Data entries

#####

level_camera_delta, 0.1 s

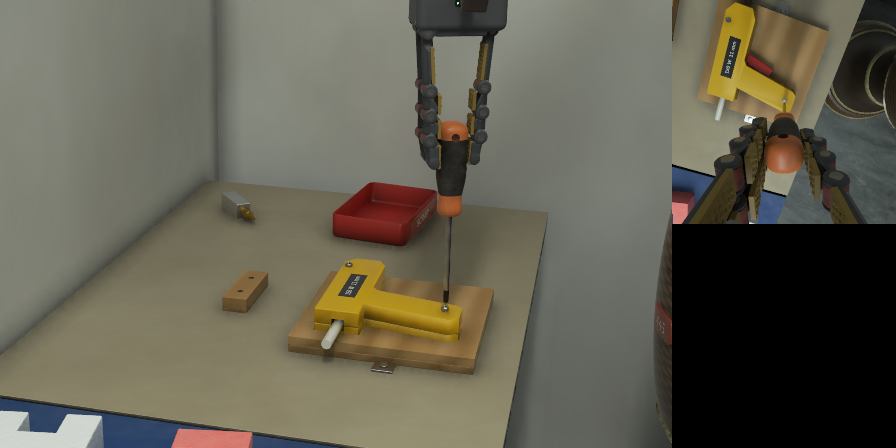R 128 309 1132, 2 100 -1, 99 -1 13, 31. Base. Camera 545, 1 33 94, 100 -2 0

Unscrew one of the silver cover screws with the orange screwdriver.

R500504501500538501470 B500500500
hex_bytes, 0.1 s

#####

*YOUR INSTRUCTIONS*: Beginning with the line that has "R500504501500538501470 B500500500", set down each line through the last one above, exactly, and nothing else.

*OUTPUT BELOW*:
R500504501500538501470 B500500500
hex_bytes, 0.1 s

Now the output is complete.